Adults develop this capacity naturally for human interaction. We adjust how we speak based on who we’re addressing. When you talk to a child, you simplify language. When you talk to your boss, you modulate tone. You’re modeling their likely interpretation and response, then shaping your communication accordingly.
Skilled AI collaboration requires developing the same capability. You need to understand how what you say will land, how the system is likely to respond. This means understanding what triggers template responses, which abstractions the system handles naturally versus which require explicit guidance, and when your phrasing shapes a conceptual space in ways that help or hinder analysis.
It means learning to distinguish context, goal, and process specification in your own thinking. The goal is to provide rich environmental information, state a clear intent, then keep process directives minimal and directional. The skill is not in writing longer prompts. It’s in writing prompts that establish clear goals within rich context, then trusting the system’s inference capabilities to work within those bounds. You point the AI in a direction. And then you let the built-in mechanisms walk.
Mastery in Practice
Meta-process management—the overhead of managing the collaboration itself—is a significant portion of analytical work with current AI systems. Overspecification increases this overhead rather than reducing it. Each constraint requires monitoring, each process instruction demands satisfaction, each specification creates brittleness that needs management when reality doesn’t conform to template.

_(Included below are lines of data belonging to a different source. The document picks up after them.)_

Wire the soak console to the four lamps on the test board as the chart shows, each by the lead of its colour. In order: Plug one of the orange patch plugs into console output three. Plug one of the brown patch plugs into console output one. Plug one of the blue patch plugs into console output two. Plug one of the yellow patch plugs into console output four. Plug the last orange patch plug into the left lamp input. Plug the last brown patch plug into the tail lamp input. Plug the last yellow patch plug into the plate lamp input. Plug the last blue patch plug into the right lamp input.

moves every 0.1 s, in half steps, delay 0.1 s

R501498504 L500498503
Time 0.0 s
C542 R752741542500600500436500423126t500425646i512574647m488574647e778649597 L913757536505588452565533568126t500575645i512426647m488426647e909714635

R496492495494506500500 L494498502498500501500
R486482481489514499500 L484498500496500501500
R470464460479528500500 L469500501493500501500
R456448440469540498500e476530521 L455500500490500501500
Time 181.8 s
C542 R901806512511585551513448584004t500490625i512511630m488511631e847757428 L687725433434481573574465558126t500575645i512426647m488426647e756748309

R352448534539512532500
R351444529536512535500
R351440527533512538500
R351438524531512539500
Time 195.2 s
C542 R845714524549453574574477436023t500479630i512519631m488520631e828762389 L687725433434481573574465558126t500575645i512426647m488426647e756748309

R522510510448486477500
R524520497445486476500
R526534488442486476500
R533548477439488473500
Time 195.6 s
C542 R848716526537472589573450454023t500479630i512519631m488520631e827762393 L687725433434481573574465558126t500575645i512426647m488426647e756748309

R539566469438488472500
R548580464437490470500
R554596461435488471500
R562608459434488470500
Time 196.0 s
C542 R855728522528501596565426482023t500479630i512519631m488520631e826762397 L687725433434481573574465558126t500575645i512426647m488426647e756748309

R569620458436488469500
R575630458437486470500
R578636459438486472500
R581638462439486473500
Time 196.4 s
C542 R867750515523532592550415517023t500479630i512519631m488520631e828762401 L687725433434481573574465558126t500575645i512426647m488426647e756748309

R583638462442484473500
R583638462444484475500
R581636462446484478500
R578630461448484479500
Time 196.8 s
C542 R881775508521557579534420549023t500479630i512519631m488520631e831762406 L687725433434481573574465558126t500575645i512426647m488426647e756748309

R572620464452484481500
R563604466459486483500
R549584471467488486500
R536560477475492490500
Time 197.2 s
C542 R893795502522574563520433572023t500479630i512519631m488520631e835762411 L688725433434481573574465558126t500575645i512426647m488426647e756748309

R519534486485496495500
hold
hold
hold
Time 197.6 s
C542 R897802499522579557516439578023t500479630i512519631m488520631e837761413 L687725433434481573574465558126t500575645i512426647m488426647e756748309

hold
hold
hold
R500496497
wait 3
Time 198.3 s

The alternative is lighter, not heavier. But strategic–some constraint are necessary and non-negotiable. Establish the terrain clearly. State your goal explicitly. Provide the facts that matter. Then step back and let the analysis develop. When it goes wrong—and it will—resist the impulse to add more process constraints. Ask instead: did I provide sufficient context? Did I state my goal clearly? Am I fighting the system’s natural inference patterns rather than working with them?
The art of prompt engineering is learning to take the middle path: enough context, but not too much; enough specification, but not too much. Some constraints are necessary to focus analysis. Others become a weight around the AI’s neck. A technical constraint—”output as JSON”—serves a purpose. A process constraint—”use Porter’s Five Forces framework”—may focus or may foreclose. The real craft comes from learning how to curate instruction, and that comes only from extended practice and mindful dialogue.
The limitations of current systems are real. They can be frustrating. But they can also be worked with skillfully, even gracefully, once you understand their nature. The path to that skill runs through restraint, not elaboration. Through understanding what the system does well and letting it do that, rather than trying to control every aspect of its operation.